Following is a valid XML document as per schema above:
<?xml version="1.0"?> <IDVals> <id>1</id> <id>2</id> <id>3</id> <id>4</id> <id>5</id> </IDVals>
Whereas, following is an invalid XML document when validated by the schema document provided in this example:
<?xml version="1.0"?> <IDVals> <id>1</id> <id>2</id> <id>3</id> <id>4</id> <id>2</id> </IDVals>
(the value 2 has occurred more than once)
It can be argued, that assertion in this example
specifies an IDC like constraint (with "key"
or "unique"
XSD elements). It is
really up to the user's taste whether they would like to use IDC constraints or
use assertions, for a requirement like specified in this example.
Assertion example 3:
Let us look at another XSD example, that solves the
problem of sorting using <xs:assert>
expressions. Consider the following XSD
document:
<?xml version="1.0" encoding="UTF-8"?> <xs:schema xmlns:xs="http://www.w3.org/2001/XMLSchema"> <xs:element name="IDVals"> <xs:complexType> <xs:sequence> <xs:element name="id" type="xs:integer" maxOccurs="unbounded"/> </xs:sequence> <xs:assert test="every $val in (for $x in 1 to count(id)-1 return (id[$x] le id[$x+1])) satisfies ($val eq true())"/> </xs:complexType> </xs:element> </xs:schema>
The <xs:assert>
element in this XSD document requires,
that values of "id"
elements must occur in ascending sorted order. In this
example, consecutive same values are considered sorted.
Let's try to understand the XPath 2.0 expression as specified in this example. A "for"
loop is embedded in an "every"
statement. The "for"
loop returns a sequence of boolean values (a 'true' means that, the previous value is less-or-equal to the current item's value). The "every"
construct specifies, that each of the item in the "for"

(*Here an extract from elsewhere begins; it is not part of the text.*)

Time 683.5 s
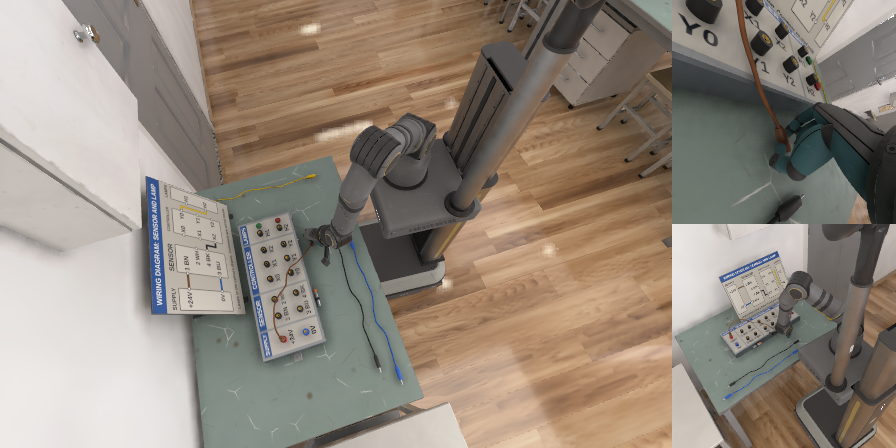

loop's returned sequence must be 'true'. The specified XPath expression is a naive implementation, of the
check of sorted order.
Assertion example 4:
Assertions also provides new string processing
capabilities for complex type "mixed"
content models. Following is one example
of this. Consider the following XSD document:
<?xml version="1.0" encoding="UTF-8"?> <xs:schema xmlns:xs="http://www.w3.org/2001/XMLSchema"> <xs:element name="X"> <xs:complexType mixed="true"> <xs:sequence> <xs:element name="x" type="xs:string" maxOccurs="unbounded"/> </xs:sequence> <xs:assert test="not(contains(string- join(text(),''),'prohibited')) "/> </xs:complexType> </xs:element> </xs:schema>
(note mixed="true"
on complexType, and the <xs:assert>
element)
The assertion specifies that, the word "prohibited"
must
not occur in any of text nodes which are child of the element node "X"
.
Following are two valid XML documents for the above schema document:
<?xml version="1.0"?> <X> <x>a</x> <x>b</x> <x>c</x> <x>d</x> <x>e</x> </X>
and,
<?xml version="1.0"?> <X> <x>a</x> <x>b</x> <x>c</x> f <x>d</x> <x>e</x> </X>
Whereas, following is one invalid XML document when validated by the XSD document provided in this example:
<?xml version="1.0"?> <X> <x>a</x> <x>b</x> <x>c</x> prohibited <x>d</x> <x>e</x> </X>
Assertion example 5:
Assertions also provide for arbitrary string processing
when using the <xs:any>
wild-card schema element (the <xs:any>
wild-card
in the schema, specifies that it allows any element to occur at its point in the
XML instance document). Consider the following XSD
document:
<?xml version="1.0" encoding="UTF-8"?> <xs:schema xmlns:xs="http://www.w3.org/2001/XMLSchema"> <xs:element name="X"> <xs:complexType> <xs:sequence> <xs:any processContents="skip"/> </xs:sequence> <xs:assert test="not(temp)"/> <xs:assert test="string-length(string(*[ 1])) lt 10"/> </xs:complexType> </xs:element> </xs:schema>
The first assertion specifies that, child element of
element "X"
must not have name "temp"
. The second assertion specifies that,
string value of an element which is child of "X"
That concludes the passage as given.